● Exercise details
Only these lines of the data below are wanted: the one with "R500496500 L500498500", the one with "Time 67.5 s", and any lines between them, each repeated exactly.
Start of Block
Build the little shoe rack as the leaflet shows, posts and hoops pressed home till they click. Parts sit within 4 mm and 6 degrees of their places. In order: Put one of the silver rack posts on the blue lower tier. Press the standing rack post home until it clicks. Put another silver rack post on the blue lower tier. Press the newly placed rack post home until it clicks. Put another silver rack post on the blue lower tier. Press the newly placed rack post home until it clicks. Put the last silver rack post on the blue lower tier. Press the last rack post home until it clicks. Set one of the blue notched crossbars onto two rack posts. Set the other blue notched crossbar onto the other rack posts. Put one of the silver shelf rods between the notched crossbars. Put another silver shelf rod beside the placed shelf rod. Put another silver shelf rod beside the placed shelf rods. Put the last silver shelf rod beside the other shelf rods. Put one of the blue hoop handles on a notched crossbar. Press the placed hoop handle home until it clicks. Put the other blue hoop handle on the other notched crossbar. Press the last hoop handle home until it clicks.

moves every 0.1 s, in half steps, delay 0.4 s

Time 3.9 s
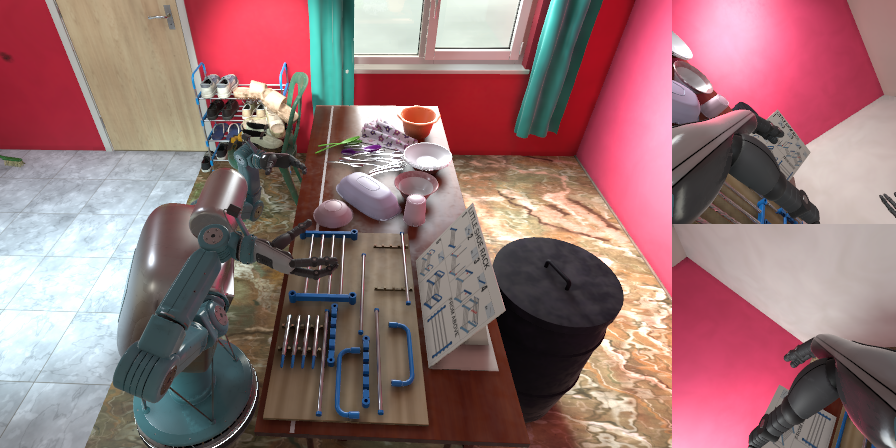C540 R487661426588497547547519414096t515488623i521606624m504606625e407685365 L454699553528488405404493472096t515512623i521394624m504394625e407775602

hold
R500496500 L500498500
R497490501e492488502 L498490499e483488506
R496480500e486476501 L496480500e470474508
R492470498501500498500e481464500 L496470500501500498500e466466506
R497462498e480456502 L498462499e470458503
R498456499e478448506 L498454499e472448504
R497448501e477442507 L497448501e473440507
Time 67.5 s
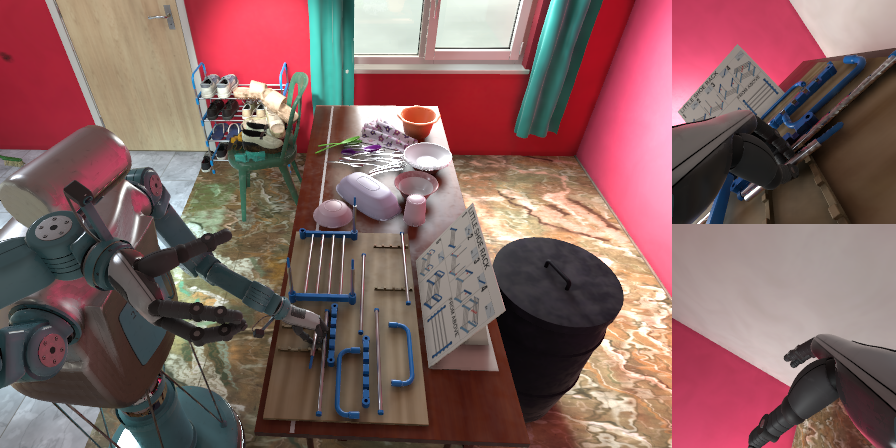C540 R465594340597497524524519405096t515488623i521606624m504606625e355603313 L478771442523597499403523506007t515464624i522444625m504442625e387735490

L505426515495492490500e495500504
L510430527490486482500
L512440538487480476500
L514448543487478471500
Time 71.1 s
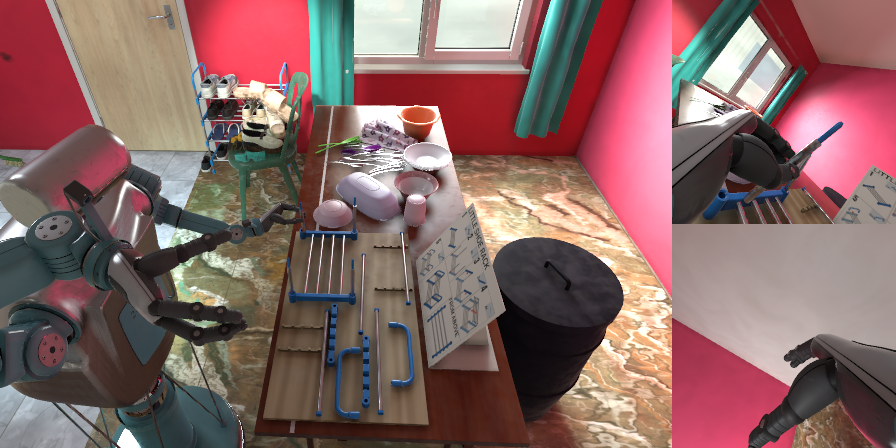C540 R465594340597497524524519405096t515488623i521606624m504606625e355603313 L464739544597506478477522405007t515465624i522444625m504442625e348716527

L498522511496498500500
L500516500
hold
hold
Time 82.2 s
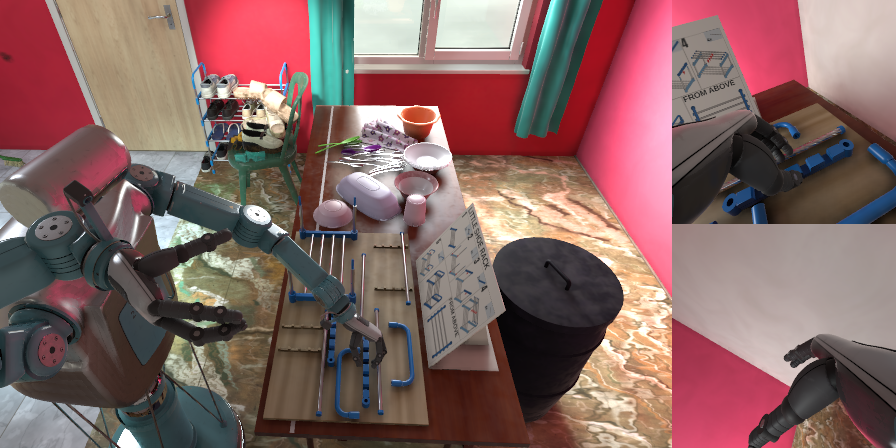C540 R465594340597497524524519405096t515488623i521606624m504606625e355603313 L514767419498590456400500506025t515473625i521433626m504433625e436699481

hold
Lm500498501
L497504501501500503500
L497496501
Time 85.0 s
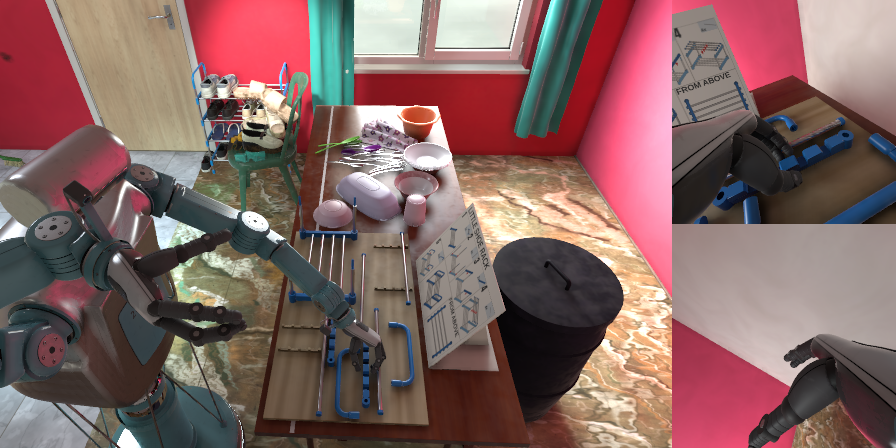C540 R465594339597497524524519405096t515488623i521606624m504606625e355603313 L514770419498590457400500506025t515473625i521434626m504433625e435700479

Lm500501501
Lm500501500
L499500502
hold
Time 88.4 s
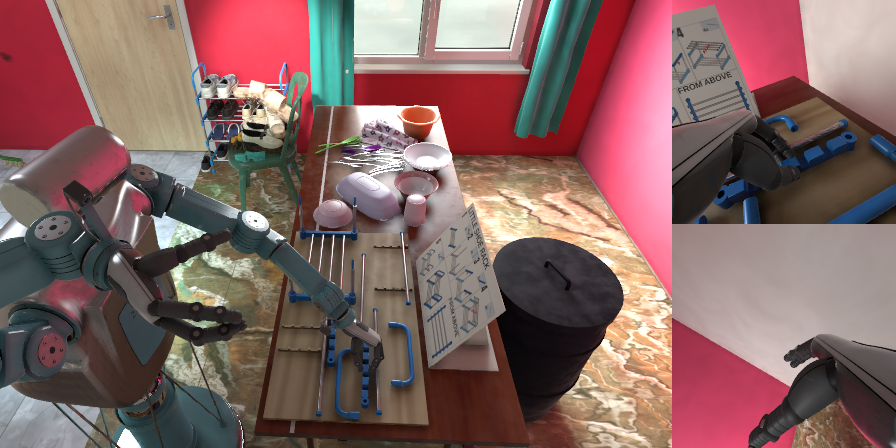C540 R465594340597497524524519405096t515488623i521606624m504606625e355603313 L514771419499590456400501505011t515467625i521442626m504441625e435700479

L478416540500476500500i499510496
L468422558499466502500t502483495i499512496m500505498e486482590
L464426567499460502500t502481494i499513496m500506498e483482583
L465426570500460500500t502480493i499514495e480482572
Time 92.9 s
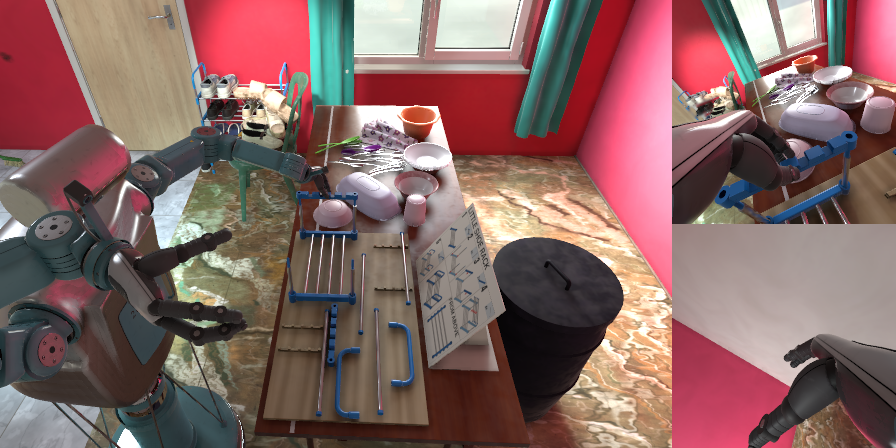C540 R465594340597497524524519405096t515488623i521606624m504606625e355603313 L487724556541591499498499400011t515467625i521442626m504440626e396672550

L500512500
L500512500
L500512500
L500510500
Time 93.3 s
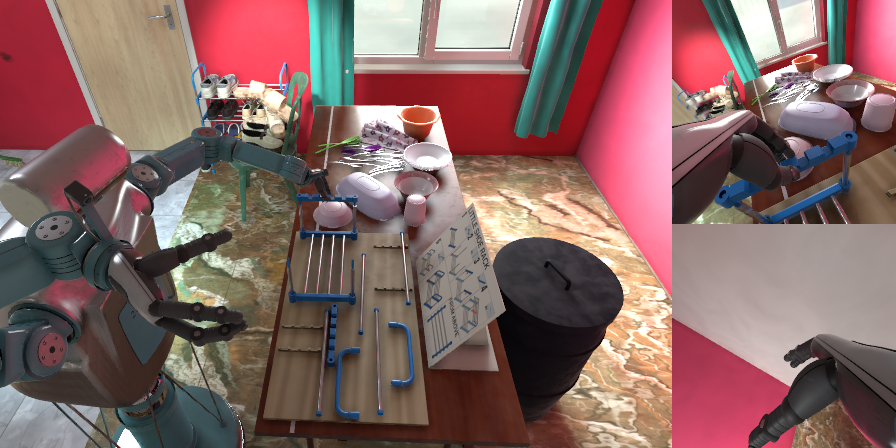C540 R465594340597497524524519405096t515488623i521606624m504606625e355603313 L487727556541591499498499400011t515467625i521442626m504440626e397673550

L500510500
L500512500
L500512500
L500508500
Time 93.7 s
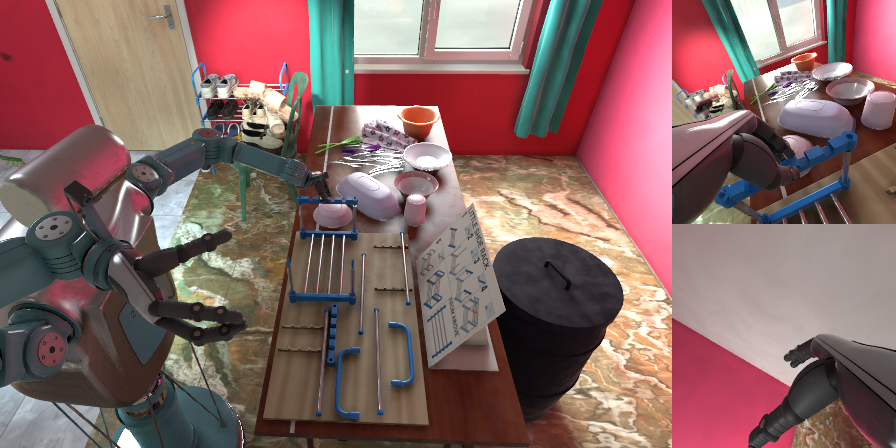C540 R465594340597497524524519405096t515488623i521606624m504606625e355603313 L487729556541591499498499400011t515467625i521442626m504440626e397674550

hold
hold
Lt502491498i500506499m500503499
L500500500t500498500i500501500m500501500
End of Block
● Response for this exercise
R500496500 L500498500
R497490501e492488502 L498490499e483488506
R496480500e486476501 L496480500e470474508
R492470498501500498500e481464500 L496470500501500498500e466466506
R497462498e480456502 L498462499e470458503
R498456499e478448506 L498454499e472448504
R497448501e477442507 L497448501e473440507
Time 67.5 s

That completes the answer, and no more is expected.